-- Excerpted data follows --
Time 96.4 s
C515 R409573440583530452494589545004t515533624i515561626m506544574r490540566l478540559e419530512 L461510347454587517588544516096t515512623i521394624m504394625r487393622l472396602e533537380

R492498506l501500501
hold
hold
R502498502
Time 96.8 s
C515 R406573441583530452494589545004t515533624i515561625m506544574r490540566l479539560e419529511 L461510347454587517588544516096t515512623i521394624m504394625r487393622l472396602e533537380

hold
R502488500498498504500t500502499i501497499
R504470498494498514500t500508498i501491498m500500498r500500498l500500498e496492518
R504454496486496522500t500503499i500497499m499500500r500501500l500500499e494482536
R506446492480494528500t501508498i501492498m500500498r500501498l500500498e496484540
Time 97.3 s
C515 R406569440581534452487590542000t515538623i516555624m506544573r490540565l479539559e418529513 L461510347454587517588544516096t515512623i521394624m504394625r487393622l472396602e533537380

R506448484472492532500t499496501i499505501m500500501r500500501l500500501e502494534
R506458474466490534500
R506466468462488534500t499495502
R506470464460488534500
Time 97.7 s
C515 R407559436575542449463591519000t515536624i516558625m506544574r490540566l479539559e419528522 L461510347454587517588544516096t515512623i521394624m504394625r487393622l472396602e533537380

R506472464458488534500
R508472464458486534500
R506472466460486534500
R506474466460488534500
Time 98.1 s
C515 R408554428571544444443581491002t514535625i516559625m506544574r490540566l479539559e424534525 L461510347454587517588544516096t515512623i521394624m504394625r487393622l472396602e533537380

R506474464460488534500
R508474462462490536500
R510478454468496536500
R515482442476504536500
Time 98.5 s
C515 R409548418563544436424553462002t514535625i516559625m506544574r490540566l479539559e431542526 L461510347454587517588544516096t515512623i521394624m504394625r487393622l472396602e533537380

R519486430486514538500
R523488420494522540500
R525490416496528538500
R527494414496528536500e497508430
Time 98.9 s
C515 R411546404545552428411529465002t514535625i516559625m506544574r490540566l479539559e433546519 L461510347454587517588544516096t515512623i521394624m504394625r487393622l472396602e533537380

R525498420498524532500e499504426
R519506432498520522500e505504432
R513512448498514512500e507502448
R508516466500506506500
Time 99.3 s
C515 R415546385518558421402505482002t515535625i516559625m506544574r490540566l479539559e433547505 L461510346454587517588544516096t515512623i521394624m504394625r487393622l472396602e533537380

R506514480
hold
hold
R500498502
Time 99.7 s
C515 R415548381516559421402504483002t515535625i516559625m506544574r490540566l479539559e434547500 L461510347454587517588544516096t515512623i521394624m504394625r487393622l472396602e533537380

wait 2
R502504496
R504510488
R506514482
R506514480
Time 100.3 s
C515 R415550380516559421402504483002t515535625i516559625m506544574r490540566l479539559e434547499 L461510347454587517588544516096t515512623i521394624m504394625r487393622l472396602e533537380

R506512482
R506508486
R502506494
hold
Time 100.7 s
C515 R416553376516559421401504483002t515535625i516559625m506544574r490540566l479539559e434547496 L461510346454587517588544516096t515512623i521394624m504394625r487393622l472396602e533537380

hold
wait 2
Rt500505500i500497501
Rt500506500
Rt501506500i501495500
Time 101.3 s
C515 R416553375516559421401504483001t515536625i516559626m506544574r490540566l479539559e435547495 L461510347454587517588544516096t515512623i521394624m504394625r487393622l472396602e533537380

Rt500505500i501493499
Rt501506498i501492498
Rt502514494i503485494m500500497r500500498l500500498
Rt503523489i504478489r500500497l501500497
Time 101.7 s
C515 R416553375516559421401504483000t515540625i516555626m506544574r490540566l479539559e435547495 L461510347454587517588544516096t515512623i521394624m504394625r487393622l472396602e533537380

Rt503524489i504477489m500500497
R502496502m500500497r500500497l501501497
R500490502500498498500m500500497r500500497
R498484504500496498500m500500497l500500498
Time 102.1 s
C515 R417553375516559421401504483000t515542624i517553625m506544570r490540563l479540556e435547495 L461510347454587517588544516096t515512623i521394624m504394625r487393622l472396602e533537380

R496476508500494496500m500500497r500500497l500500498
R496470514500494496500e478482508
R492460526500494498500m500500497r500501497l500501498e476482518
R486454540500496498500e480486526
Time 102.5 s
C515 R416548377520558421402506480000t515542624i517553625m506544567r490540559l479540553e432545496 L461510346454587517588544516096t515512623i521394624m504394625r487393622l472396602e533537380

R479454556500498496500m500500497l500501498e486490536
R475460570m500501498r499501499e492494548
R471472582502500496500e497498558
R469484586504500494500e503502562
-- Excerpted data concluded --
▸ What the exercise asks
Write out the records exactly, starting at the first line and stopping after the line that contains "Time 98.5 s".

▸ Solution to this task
Time 96.4 s
C515 R409573440583530452494589545004t515533624i515561626m506544574r490540566l478540559e419530512 L461510347454587517588544516096t515512623i521394624m504394625r487393622l472396602e533537380

R492498506l501500501
hold
hold
R502498502
Time 96.8 s
C515 R406573441583530452494589545004t515533624i515561625m506544574r490540566l479539560e419529511 L461510347454587517588544516096t515512623i521394624m504394625r487393622l472396602e533537380

hold
R502488500498498504500t500502499i501497499
R504470498494498514500t500508498i501491498m500500498r500500498l500500498e496492518
R504454496486496522500t500503499i500497499m499500500r500501500l500500499e494482536
R506446492480494528500t501508498i501492498m500500498r500501498l500500498e496484540
Time 97.3 s
C515 R406569440581534452487590542000t515538623i516555624m506544573r490540565l479539559e418529513 L461510347454587517588544516096t515512623i521394624m504394625r487393622l472396602e533537380

R506448484472492532500t499496501i499505501m500500501r500500501l500500501e502494534
R506458474466490534500
R506466468462488534500t499495502
R506470464460488534500
Time 97.7 s
C515 R407559436575542449463591519000t515536624i516558625m506544574r490540566l479539559e419528522 L461510347454587517588544516096t515512623i521394624m504394625r487393622l472396602e533537380

R506472464458488534500
R508472464458486534500
R506472466460486534500
R506474466460488534500
Time 98.1 s
C515 R408554428571544444443581491002t514535625i516559625m506544574r490540566l479539559e424534525 L461510347454587517588544516096t515512623i521394624m504394625r487393622l472396602e533537380

R506474464460488534500
R508474462462490536500
R510478454468496536500
R515482442476504536500
Time 98.5 s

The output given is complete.